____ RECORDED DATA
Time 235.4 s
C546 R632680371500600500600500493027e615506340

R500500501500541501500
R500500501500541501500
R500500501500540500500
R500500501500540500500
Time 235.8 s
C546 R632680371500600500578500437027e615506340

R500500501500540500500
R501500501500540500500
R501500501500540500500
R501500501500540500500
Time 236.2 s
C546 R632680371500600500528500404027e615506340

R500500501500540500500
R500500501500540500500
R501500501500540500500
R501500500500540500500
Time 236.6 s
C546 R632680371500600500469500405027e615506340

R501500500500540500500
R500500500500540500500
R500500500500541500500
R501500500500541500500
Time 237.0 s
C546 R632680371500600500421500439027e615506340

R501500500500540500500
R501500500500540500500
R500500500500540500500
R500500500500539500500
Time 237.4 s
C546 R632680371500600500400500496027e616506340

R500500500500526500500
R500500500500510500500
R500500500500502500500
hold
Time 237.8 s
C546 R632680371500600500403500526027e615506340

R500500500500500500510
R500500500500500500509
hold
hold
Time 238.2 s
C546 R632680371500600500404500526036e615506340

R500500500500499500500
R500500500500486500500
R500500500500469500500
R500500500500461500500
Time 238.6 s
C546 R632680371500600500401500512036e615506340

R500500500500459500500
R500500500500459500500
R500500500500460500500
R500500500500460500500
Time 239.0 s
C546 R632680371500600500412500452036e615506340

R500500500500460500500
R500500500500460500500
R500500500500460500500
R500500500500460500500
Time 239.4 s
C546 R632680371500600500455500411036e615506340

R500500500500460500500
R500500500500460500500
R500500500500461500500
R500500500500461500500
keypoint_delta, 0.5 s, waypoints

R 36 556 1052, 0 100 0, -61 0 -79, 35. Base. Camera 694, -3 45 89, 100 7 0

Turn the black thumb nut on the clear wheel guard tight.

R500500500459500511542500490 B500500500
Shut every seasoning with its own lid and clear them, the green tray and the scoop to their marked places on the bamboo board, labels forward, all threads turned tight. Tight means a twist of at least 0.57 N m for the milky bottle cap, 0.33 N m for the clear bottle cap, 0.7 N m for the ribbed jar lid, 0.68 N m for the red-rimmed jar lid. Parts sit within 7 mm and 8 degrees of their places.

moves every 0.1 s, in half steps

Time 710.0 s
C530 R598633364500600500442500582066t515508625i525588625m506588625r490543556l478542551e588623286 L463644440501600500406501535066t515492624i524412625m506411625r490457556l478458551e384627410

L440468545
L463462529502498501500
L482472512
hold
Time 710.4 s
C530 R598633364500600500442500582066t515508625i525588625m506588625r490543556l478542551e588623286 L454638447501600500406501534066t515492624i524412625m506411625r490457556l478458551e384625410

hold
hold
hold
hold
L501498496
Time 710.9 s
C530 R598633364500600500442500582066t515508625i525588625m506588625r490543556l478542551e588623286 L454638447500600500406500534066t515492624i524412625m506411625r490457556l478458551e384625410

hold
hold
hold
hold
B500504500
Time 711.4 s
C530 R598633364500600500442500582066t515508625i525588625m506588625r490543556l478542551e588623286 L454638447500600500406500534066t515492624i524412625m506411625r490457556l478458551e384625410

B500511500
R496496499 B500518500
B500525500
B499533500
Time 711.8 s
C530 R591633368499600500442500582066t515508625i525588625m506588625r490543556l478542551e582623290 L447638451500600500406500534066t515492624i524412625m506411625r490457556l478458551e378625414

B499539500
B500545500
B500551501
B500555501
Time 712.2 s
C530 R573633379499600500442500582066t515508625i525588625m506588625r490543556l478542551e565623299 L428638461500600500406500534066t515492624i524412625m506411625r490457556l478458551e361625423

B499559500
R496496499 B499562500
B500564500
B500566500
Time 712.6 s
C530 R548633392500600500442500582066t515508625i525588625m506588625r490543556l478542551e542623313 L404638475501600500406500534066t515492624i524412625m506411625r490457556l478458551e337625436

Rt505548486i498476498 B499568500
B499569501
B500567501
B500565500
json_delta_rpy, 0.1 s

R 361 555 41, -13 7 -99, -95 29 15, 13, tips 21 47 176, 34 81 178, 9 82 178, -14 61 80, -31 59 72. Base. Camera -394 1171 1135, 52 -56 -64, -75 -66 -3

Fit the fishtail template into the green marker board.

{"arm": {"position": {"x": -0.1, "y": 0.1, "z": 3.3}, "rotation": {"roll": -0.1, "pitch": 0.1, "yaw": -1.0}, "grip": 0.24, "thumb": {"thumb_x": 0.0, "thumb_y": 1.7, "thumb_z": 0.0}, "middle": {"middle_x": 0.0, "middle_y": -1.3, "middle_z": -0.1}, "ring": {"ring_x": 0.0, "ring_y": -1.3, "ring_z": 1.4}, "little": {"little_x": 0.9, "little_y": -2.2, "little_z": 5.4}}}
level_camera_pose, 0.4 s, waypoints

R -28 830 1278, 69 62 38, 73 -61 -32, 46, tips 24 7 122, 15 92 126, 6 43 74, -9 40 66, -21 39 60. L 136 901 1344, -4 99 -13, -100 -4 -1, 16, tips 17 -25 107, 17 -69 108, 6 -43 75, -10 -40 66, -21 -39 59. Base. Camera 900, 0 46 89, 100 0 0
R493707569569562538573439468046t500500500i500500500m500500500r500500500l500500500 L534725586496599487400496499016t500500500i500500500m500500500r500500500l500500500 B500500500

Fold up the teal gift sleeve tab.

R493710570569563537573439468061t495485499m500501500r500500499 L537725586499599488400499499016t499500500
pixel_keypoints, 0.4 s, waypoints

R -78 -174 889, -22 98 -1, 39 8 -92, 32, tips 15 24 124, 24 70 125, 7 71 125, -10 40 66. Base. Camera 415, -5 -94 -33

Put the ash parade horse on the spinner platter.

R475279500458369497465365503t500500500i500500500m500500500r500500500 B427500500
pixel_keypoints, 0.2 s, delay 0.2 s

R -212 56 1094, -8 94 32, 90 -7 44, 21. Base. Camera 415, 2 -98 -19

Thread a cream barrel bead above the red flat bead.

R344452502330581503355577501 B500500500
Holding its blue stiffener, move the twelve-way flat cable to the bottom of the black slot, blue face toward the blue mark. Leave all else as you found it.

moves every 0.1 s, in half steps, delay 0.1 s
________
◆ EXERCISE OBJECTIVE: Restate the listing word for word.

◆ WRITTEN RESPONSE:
Time 235.4 s
C546 R632680371500600500600500493027e615506340

R500500501500541501500
R500500501500541501500
R500500501500540500500
R500500501500540500500
Time 235.8 s
C546 R632680371500600500578500437027e615506340

R500500501500540500500
R501500501500540500500
R501500501500540500500
R501500501500540500500
Time 236.2 s
C546 R632680371500600500528500404027e615506340

R500500501500540500500
R500500501500540500500
R501500501500540500500
R501500500500540500500
Time 236.6 s
C546 R632680371500600500469500405027e615506340

R501500500500540500500
R500500500500540500500
R500500500500541500500
R501500500500541500500
Time 237.0 s
C546 R632680371500600500421500439027e615506340

R501500500500540500500
R501500500500540500500
R500500500500540500500
R500500500500539500500
Time 237.4 s
C546 R632680371500600500400500496027e616506340

R500500500500526500500
R500500500500510500500
R500500500500502500500
hold
Time 237.8 s
C546 R632680371500600500403500526027e615506340

R500500500500500500510
R500500500500500500509
hold
hold
Time 238.2 s
C546 R632680371500600500404500526036e615506340

R500500500500499500500
R500500500500486500500
R500500500500469500500
R500500500500461500500
Time 238.6 s
C546 R632680371500600500401500512036e615506340

R500500500500459500500
R500500500500459500500
R500500500500460500500
R500500500500460500500
Time 239.0 s
C546 R632680371500600500412500452036e615506340

R500500500500460500500
R500500500500460500500
R500500500500460500500
R500500500500460500500
Time 239.4 s
C546 R632680371500600500455500411036e615506340

R500500500500460500500
R500500500500460500500
R500500500500461500500
R500500500500461500500
keypoint_delta, 0.5 s, waypoints

R 36 556 1052, 0 100 0, -61 0 -79, 35. Base. Camera 694, -3 45 89, 100 7 0

Turn the black thumb nut on the clear wheel guard tight.

R500500500459500511542500490 B500500500
Shut every seasoning with its own lid and clear them, the green tray and the scoop to their marked places on the bamboo board, labels forward, all threads turned tight. Tight means a twist of at least 0.57 N m for the milky bottle cap, 0.33 N m for the clear bottle cap, 0.7 N m for the ribbed jar lid, 0.68 N m for the red-rimmed jar lid. Parts sit within 7 mm and 8 degrees of their places.

moves every 0.1 s, in half steps

Time 710.0 s
C530 R598633364500600500442500582066t515508625i525588625m506588625r490543556l478542551e588623286 L463644440501600500406501535066t515492624i524412625m506411625r490457556l478458551e384627410

L440468545
L463462529502498501500
L482472512
hold
Time 710.4 s
C530 R598633364500600500442500582066t515508625i525588625m506588625r490543556l478542551e588623286 L454638447501600500406501534066t515492624i524412625m506411625r490457556l478458551e384625410

hold
hold
hold
hold
L501498496
Time 710.9 s
C530 R598633364500600500442500582066t515508625i525588625m506588625r490543556l478542551e588623286 L454638447500600500406500534066t515492624i524412625m506411625r490457556l478458551e384625410

hold
hold
hold
hold
B500504500
Time 711.4 s
C530 R598633364500600500442500582066t515508625i525588625m506588625r490543556l478542551e588623286 L454638447500600500406500534066t515492624i524412625m506411625r490457556l478458551e384625410

B500511500
R496496499 B500518500
B500525500
B499533500
Time 711.8 s
C530 R591633368499600500442500582066t515508625i525588625m506588625r490543556l478542551e582623290 L447638451500600500406500534066t515492624i524412625m506411625r490457556l478458551e378625414

B499539500
B500545500
B500551501
B500555501
Time 712.2 s
C530 R573633379499600500442500582066t515508625i525588625m506588625r490543556l478542551e565623299 L428638461500600500406500534066t515492624i524412625m506411625r490457556l478458551e361625423

B499559500
R496496499 B499562500
B500564500
B500566500
Time 712.6 s
C530 R548633392500600500442500582066t515508625i525588625m506588625r490543556l478542551e542623313 L404638475501600500406500534066t515492624i524412625m506411625r490457556l478458551e337625436

Rt505548486i498476498 B499568500
B499569501
B500567501
B500565500
json_delta_rpy, 0.1 s

R 361 555 41, -13 7 -99, -95 29 15, 13, tips 21 47 176, 34 81 178, 9 82 178, -14 61 80, -31 59 72. Base. Camera -394 1171 1135, 52 -56 -64, -75 -66 -3

Fit the fishtail template into the green marker board.

{"arm": {"position": {"x": -0.1, "y": 0.1, "z": 3.3}, "rotation": {"roll": -0.1, "pitch": 0.1, "yaw": -1.0}, "grip": 0.24, "thumb": {"thumb_x": 0.0, "thumb_y": 1.7, "thumb_z": 0.0}, "middle": {"middle_x": 0.0, "middle_y": -1.3, "middle_z": -0.1}, "ring": {"ring_x": 0.0, "ring_y": -1.3, "ring_z": 1.4}, "little": {"little_x": 0.9, "little_y": -2.2, "little_z": 5.4}}}
level_camera_pose, 0.4 s, waypoints

R -28 830 1278, 69 62 38, 73 -61 -32, 46, tips 24 7 122, 15 92 126, 6 43 74, -9 40 66, -21 39 60. L 136 901 1344, -4 99 -13, -100 -4 -1, 16, tips 17 -25 107, 17 -69 108, 6 -43 75, -10 -40 66, -21 -39 59. Base. Camera 900, 0 46 89, 100 0 0
R493707569569562538573439468046t500500500i500500500m500500500r500500500l500500500 L534725586496599487400496499016t500500500i500500500m500500500r500500500l500500500 B500500500

Fold up the teal gift sleeve tab.

R493710570569563537573439468061t495485499m500501500r500500499 L537725586499599488400499499016t499500500
pixel_keypoints, 0.4 s, waypoints

R -78 -174 889, -22 98 -1, 39 8 -92, 32, tips 15 24 124, 24 70 125, 7 71 125, -10 40 66. Base. Camera 415, -5 -94 -33

Put the ash parade horse on the spinner platter.

R475279500458369497465365503t500500500i500500500m500500500r500500500 B427500500
pixel_keypoints, 0.2 s, delay 0.2 s

R -212 56 1094, -8 94 32, 90 -7 44, 21. Base. Camera 415, 2 -98 -19

Thread a cream barrel bead above the red flat bead.

R344452502330581503355577501 B500500500
Holding its blue stiffener, move the twelve-way flat cable to the bottom of the black slot, blue face toward the blue mark. Leave all else as you found it.

moves every 0.1 s, in half steps, delay 0.1 s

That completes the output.